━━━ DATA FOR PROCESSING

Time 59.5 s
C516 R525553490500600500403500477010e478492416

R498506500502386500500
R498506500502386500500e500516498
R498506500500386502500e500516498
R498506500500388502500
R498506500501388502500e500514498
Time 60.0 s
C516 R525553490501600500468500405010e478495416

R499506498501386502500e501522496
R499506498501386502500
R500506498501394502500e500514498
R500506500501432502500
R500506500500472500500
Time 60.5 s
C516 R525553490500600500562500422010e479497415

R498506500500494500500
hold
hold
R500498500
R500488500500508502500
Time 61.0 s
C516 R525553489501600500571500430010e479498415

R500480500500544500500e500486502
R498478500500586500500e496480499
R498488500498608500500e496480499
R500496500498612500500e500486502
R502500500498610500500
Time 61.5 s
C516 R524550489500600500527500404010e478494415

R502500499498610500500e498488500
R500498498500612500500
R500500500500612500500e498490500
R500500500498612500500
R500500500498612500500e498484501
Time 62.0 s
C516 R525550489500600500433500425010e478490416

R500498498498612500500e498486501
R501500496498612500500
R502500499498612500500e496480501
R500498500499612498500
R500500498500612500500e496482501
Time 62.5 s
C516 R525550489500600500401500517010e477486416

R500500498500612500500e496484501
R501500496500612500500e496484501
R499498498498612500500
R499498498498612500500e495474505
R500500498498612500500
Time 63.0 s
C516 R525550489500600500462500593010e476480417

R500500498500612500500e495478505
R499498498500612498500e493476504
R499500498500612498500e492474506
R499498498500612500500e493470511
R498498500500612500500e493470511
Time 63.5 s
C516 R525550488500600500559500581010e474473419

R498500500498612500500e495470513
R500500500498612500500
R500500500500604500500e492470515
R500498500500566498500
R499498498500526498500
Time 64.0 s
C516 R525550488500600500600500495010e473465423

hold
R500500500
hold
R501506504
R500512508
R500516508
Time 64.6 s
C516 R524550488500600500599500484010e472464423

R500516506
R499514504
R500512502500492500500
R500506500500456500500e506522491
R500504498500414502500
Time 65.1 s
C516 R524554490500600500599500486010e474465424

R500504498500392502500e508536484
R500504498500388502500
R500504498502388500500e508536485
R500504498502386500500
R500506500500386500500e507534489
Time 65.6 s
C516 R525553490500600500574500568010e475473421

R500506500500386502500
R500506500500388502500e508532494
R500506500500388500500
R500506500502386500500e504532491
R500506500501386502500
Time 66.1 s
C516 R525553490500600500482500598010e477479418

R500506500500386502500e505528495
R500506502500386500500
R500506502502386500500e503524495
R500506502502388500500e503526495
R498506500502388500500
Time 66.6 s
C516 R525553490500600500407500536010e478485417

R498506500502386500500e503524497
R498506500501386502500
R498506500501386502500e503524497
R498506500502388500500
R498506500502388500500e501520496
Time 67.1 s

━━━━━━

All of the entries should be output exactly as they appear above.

Time 59.5 s
C516 R525553490500600500403500477010e478492416

R498506500502386500500
R498506500502386500500e500516498
R498506500500386502500e500516498
R498506500500388502500
R498506500501388502500e500514498
Time 60.0 s
C516 R525553490501600500468500405010e478495416

R499506498501386502500e501522496
R499506498501386502500
R500506498501394502500e500514498
R500506500501432502500
R500506500500472500500
Time 60.5 s
C516 R525553490500600500562500422010e479497415

R498506500500494500500
hold
hold
R500498500
R500488500500508502500
Time 61.0 s
C516 R525553489501600500571500430010e479498415

R500480500500544500500e500486502
R498478500500586500500e496480499
R498488500498608500500e496480499
R500496500498612500500e500486502
R502500500498610500500
Time 61.5 s
C516 R524550489500600500527500404010e478494415

R502500499498610500500e498488500
R500498498500612500500
R500500500500612500500e498490500
R500500500498612500500
R500500500498612500500e498484501
Time 62.0 s
C516 R525550489500600500433500425010e478490416

R500498498498612500500e498486501
R501500496498612500500
R502500499498612500500e496480501
R500498500499612498500
R500500498500612500500e496482501
Time 62.5 s
C516 R525550489500600500401500517010e477486416

R500500498500612500500e496484501
R501500496500612500500e496484501
R499498498498612500500
R499498498498612500500e495474505
R500500498498612500500
Time 63.0 s
C516 R525550489500600500462500593010e476480417

R500500498500612500500e495478505
R499498498500612498500e493476504
R499500498500612498500e492474506
R499498498500612500500e493470511
R498498500500612500500e493470511
Time 63.5 s
C516 R525550488500600500559500581010e474473419

R498500500498612500500e495470513
R500500500498612500500
R500500500500604500500e492470515
R500498500500566498500
R499498498500526498500
Time 64.0 s
C516 R525550488500600500600500495010e473465423

hold
R500500500
hold
R501506504
R500512508
R500516508
Time 64.6 s
C516 R524550488500600500599500484010e472464423

R500516506
R499514504
R500512502500492500500
R500506500500456500500e506522491
R500504498500414502500
Time 65.1 s
C516 R524554490500600500599500486010e474465424

R500504498500392502500e508536484
R500504498500388502500
R500504498502388500500e508536485
R500504498502386500500
R500506500500386500500e507534489
Time 65.6 s
C516 R525553490500600500574500568010e475473421

R500506500500386502500
R500506500500388502500e508532494
R500506500500388500500
R500506500502386500500e504532491
R500506500501386502500
Time 66.1 s
C516 R525553490500600500482500598010e477479418

R500506500500386502500e505528495
R500506502500386500500
R500506502502386500500e503524495
R500506502502388500500e503526495
R498506500502388500500
Time 66.6 s
C516 R525553490500600500407500536010e478485417

R498506500502386500500e503524497
R498506500501386502500
R498506500501386502500e503524497
R498506500502388500500
R498506500502388500500e501520496
Time 67.1 s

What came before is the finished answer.